Preparing input data for the ibis.iSDM package requires a modest understanding of modern geospatial R-packages, such as sf, terra and stars. If such knowledge is not existing, it is advised to consult a search engine. Particularly highlighted is the free Geocomputation with R book. Many unexpected errors or patterns when using the package can usually be tracked down to data preparation.

# Load the package
library(ibis.iSDM)
library(terra)
library(sf)

# Don't print out as many messages
options("ibis.setupmessages" = FALSE)

Preparing and altering biodiversity data

SDM approaches require observation biodiversity data, typically in the form of presence-only or presence-absence data, which can be available in a range of different formats from points to polygons.

There are a range of existing tools that assist modellers in preparing and cleaning input data (for instance of biases). This vignette does intend to give an overview of the options. Rather it highlights the few functions that have been created specifically for the ibis.iSDM package and that might help in some situations.

Adding pseudo-absence points to presence-only data

Although in the philosophy of the ibis.iSDM package it is advisable to use presence-only models in a Poisson point process modelling framework (‘poipo’ modelling functions that use background points (see Warton and Sheperd 2010). Yet, a good case can also be made to instead add pseudo-absence points to existing presence-only data. This allows the use of logistic regressions and ‘poipa’ methods in ibis.iSDM which are generally easier to interpret (response scale from 0 to 1) and also faster to fit as model.

## Lets load some testing data from the package

# Background layer
background <- terra::rast(system.file("extdata/europegrid_50km.tif",package = "ibis.iSDM", mustWork = TRUE))
# Load virtual species points
virtual_species <- sf::st_read(system.file("extdata/input_data.gpkg",package = "ibis.iSDM", mustWork = TRUE), "points",quiet = TRUE) 
# Add a range 
virtual_range <- sf::st_read(system.file('extdata/input_data.gpkg', package='ibis.iSDM'), 'range', quiet = TRUE)

Adding pseudo-absence data in the ibis.iSDM package works by first specifiying a Pseudoabsence options object that contains parameters how many and where pseudo-absences are to be sampled. The respective function for this is called pseudoabs_settings(). Further details on the available options here (there are many) can be found in the help file. By default the packages uses a random sampling of absence points and the settings for this can be queried here ibis_options()$ibis.pseudoabsence.

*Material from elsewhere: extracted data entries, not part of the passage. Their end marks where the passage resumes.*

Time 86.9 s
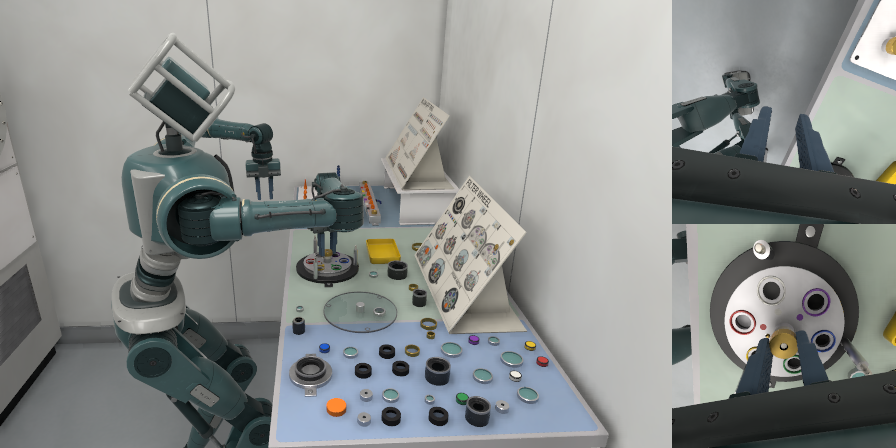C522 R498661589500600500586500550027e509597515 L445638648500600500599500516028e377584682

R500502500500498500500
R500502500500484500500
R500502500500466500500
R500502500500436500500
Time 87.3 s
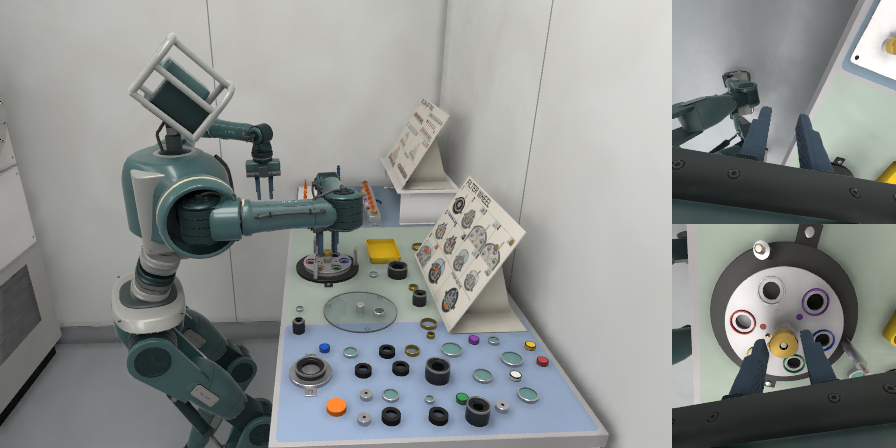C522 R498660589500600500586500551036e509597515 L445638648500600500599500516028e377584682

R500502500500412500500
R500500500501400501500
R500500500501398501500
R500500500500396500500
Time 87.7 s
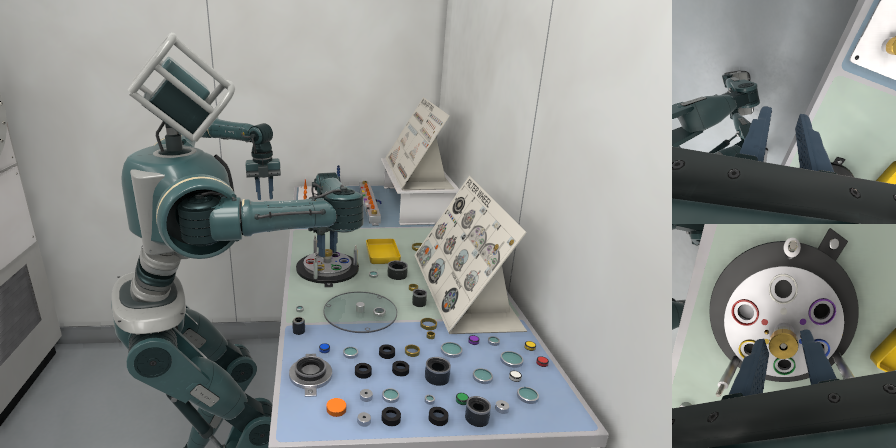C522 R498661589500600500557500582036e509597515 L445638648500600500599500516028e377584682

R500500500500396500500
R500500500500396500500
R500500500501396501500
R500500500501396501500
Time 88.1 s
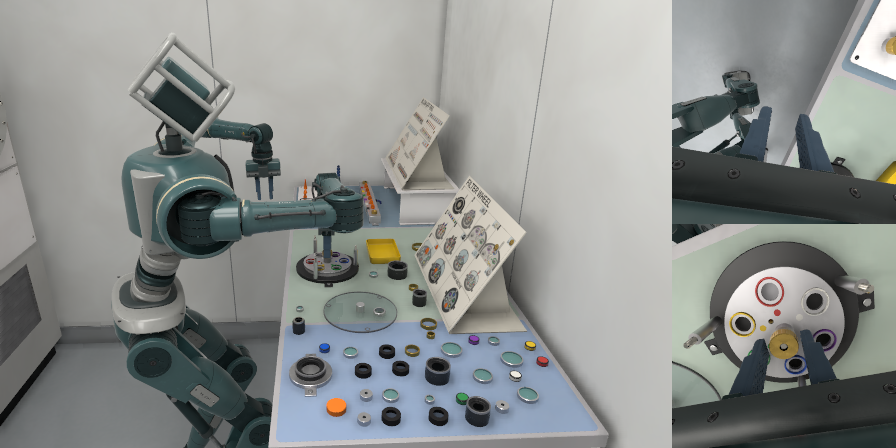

After such options have been defined, pseudoa-absence data can be added to any point dataset via add_pseudoabsence().

Example:


# Define new settings for sampling points outside the minimum convex polygon of
# the known presence data
abs <- pseudoabs_settings(background = background,
                          nrpoints = 1000, # Sample 1000 points
                          method = "mcp", # Option for minimum convex polygon
                          inside =  FALSE # Sample exclusively outside
                            )
print( abs ) # See object, check abs$data for the options

# Now add to the point data
point1 <- add_pseudoabsence(virtual_species,
                            # Point to the column with the presence information
                            field_occurrence = 'Observed',
                            settings = abs)

plot(point1['Observed'])


# --- #
# Another option sampling inside the range, but biased by a bias layer
bias <- terra::rast(system.file("extdata/predictors/hmi_mean_50km.tif",
                                package = "ibis.iSDM", mustWork = TRUE))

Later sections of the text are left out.